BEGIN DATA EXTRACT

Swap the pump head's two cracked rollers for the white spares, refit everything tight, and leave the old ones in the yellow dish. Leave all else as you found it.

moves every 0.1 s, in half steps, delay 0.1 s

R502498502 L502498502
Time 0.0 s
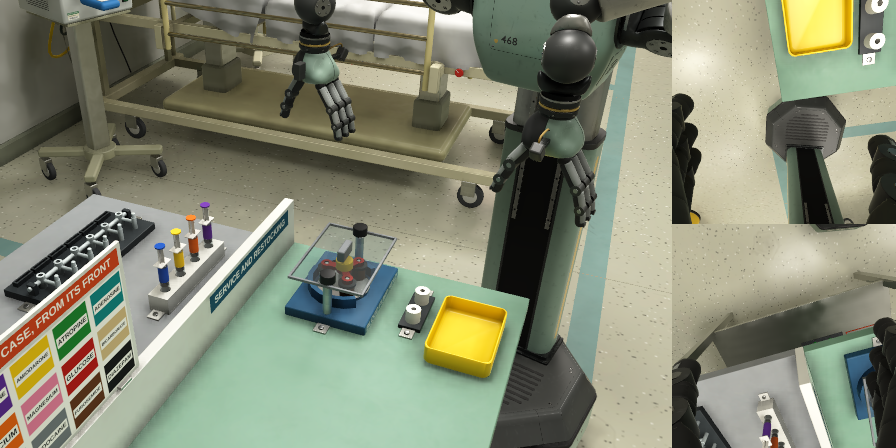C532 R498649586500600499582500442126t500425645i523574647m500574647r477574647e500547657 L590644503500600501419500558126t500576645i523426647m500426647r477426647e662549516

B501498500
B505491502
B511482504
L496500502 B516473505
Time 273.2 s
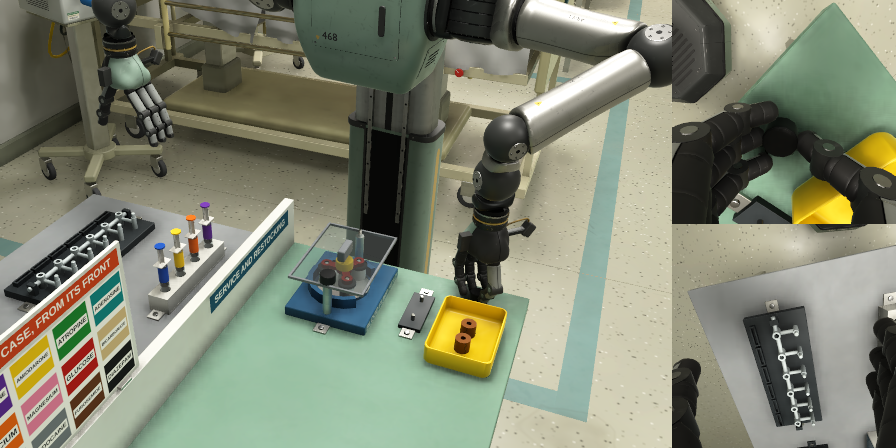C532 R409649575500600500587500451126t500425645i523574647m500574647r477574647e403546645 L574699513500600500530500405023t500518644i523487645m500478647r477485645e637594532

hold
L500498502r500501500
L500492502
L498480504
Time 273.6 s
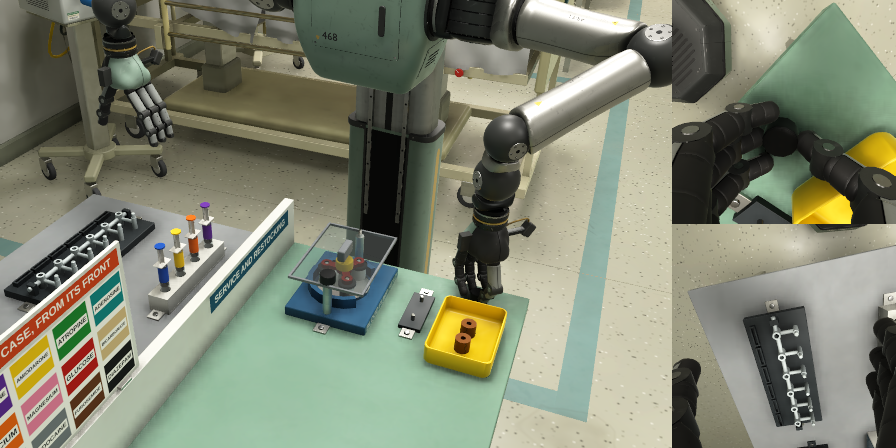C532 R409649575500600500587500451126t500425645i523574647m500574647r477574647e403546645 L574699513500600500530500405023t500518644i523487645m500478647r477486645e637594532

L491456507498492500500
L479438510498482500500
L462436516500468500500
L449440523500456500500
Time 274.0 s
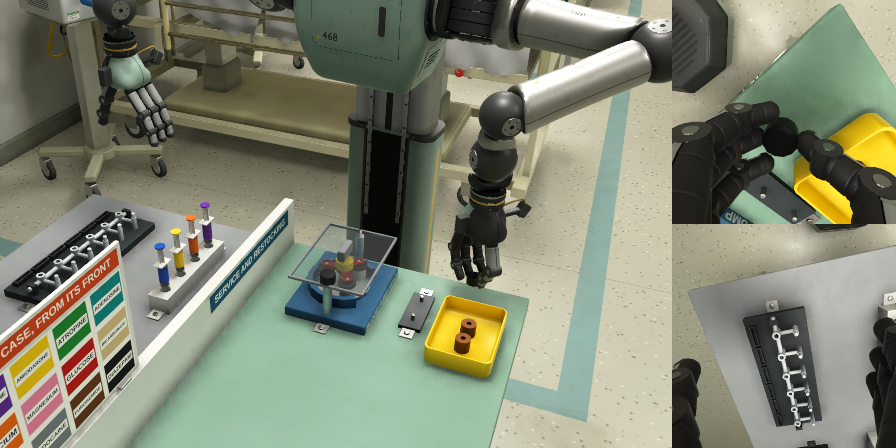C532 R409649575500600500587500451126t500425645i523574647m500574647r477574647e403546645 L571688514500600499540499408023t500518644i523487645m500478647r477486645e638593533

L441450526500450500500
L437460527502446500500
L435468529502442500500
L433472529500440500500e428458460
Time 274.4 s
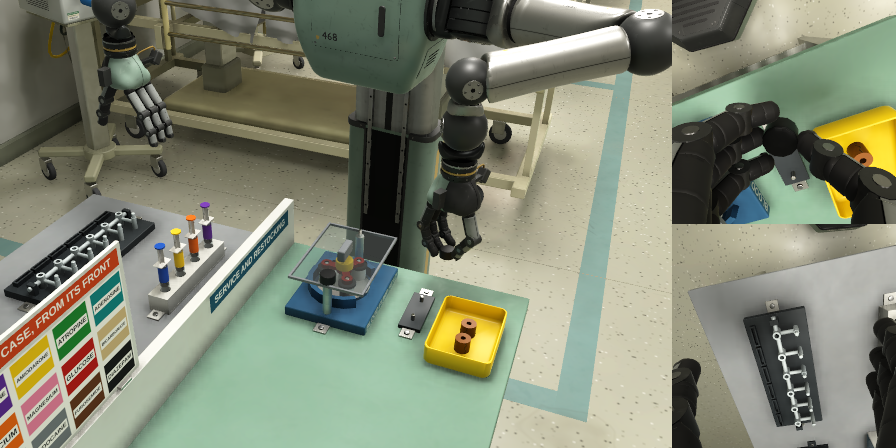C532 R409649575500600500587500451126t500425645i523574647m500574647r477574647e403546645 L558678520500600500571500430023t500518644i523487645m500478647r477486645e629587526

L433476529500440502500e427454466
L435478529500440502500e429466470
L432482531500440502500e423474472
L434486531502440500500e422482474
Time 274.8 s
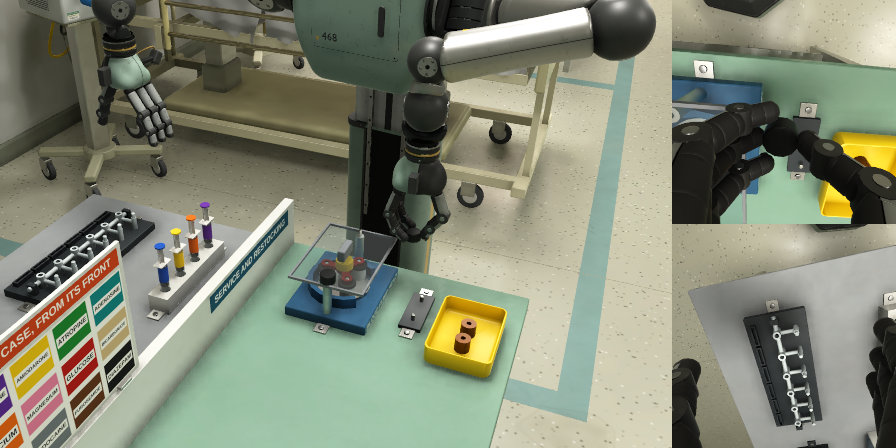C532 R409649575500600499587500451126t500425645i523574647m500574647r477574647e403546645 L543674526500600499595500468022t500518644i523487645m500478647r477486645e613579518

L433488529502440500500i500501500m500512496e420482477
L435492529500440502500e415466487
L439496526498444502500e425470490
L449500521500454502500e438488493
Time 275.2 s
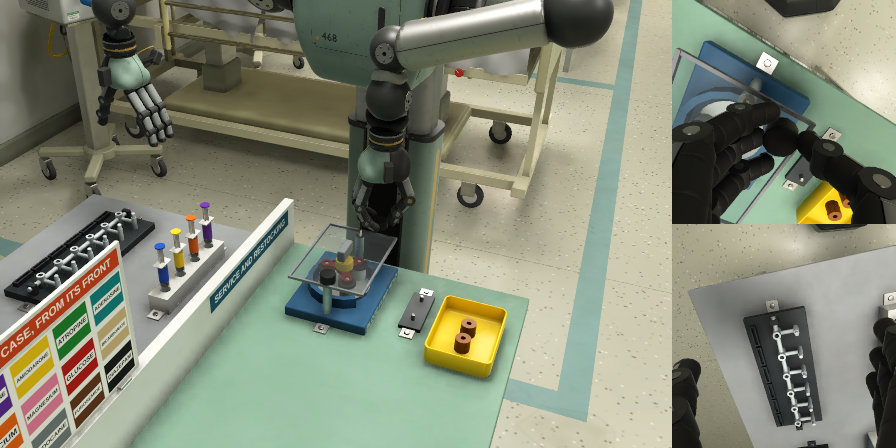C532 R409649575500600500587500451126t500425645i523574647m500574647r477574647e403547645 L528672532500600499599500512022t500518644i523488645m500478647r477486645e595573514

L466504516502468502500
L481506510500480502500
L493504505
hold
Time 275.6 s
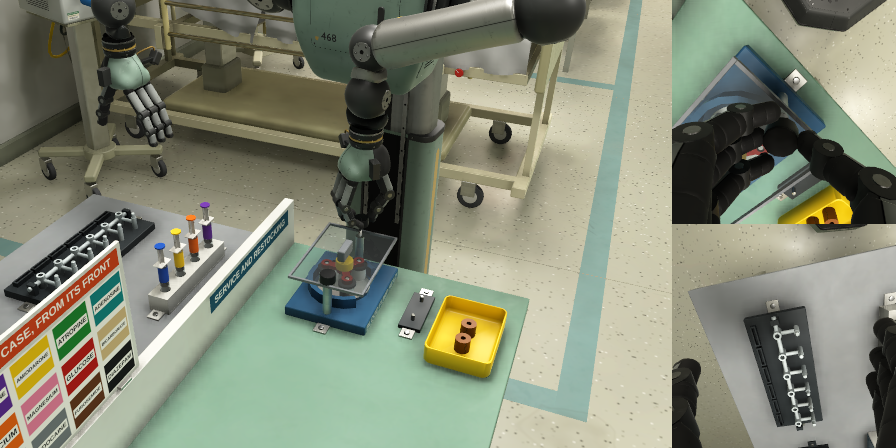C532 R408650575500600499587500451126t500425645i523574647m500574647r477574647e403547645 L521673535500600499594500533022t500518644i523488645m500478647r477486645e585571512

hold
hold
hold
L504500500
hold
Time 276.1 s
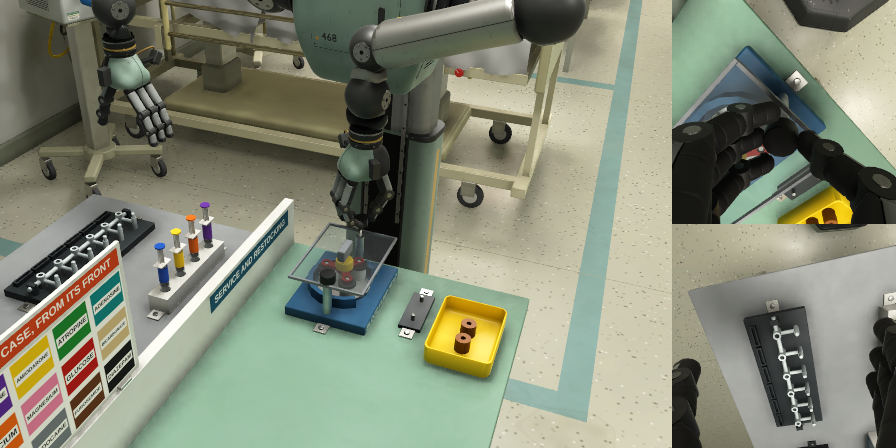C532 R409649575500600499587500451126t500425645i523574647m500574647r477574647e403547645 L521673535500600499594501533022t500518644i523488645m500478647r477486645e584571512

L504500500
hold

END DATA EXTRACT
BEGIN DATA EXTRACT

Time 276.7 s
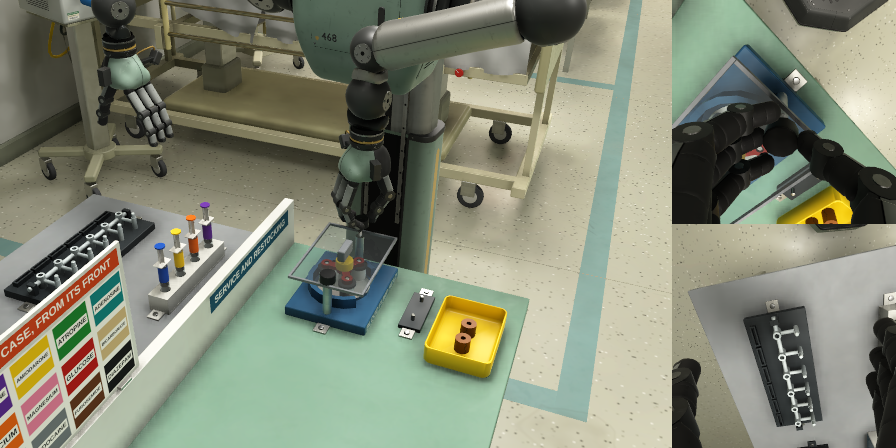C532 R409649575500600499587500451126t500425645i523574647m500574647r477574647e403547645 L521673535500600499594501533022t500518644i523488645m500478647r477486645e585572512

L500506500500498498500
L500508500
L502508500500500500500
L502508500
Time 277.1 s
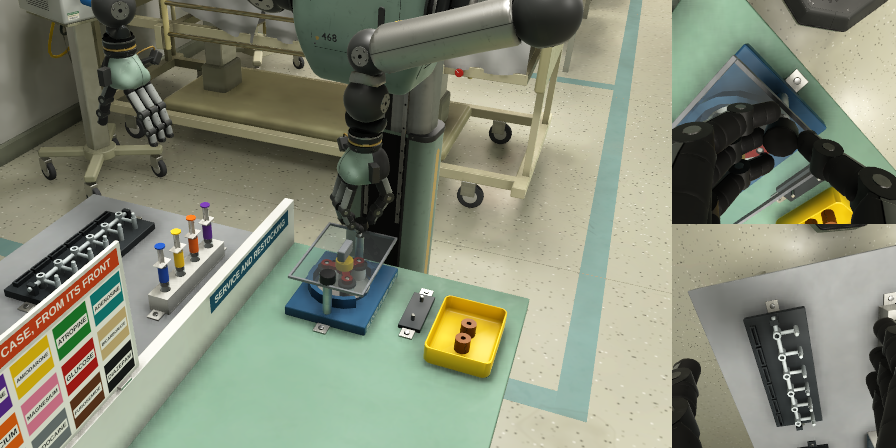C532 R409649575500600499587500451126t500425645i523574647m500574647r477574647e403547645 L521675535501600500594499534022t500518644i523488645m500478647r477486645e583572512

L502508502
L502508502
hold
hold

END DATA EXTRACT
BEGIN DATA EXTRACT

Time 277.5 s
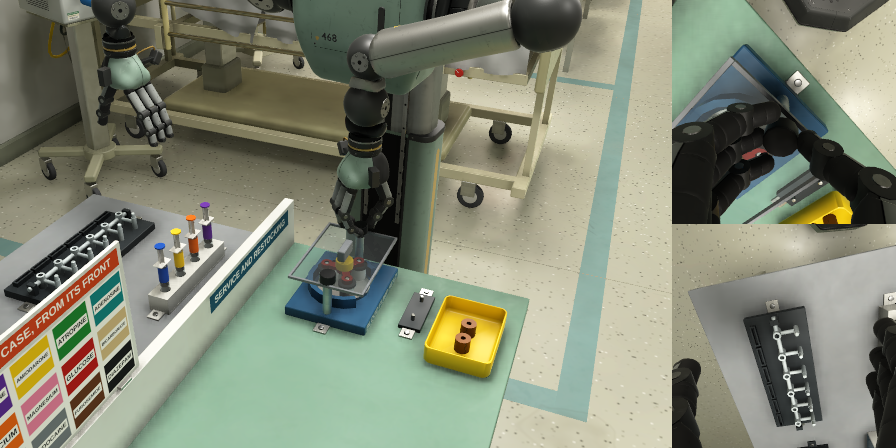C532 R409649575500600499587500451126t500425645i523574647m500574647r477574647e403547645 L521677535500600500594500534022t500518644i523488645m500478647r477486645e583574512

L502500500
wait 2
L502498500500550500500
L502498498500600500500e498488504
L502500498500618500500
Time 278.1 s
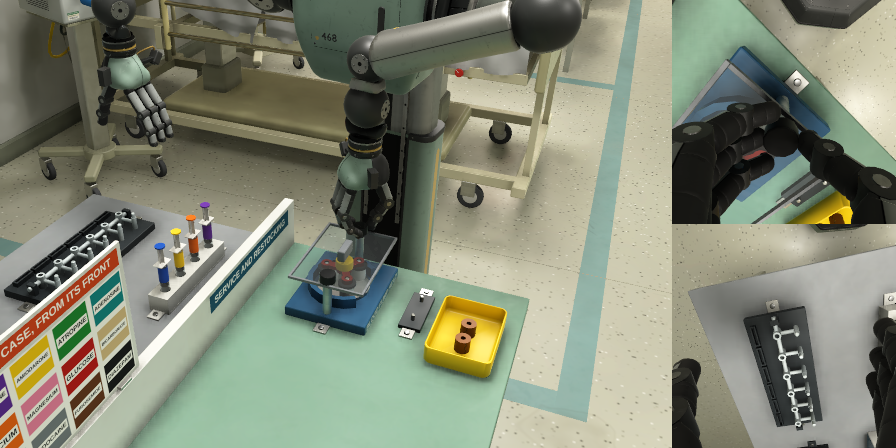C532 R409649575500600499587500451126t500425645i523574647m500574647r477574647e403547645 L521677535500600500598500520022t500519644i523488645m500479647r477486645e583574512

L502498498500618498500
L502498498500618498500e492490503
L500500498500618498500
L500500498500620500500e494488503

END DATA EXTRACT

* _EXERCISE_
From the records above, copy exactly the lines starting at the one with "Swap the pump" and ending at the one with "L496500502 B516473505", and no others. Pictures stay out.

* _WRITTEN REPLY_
Swap the pump head's two cracked rollers for the white spares, refit everything tight, and leave the old ones in the yellow dish. Leave all else as you found it.

moves every 0.1 s, in half steps, delay 0.1 s

R502498502 L502498502
Time 0.0 s
C532 R498649586500600499582500442126t500425645i523574647m500574647r477574647e500547657 L590644503500600501419500558126t500576645i523426647m500426647r477426647e662549516

B501498500
B505491502
B511482504
L496500502 B516473505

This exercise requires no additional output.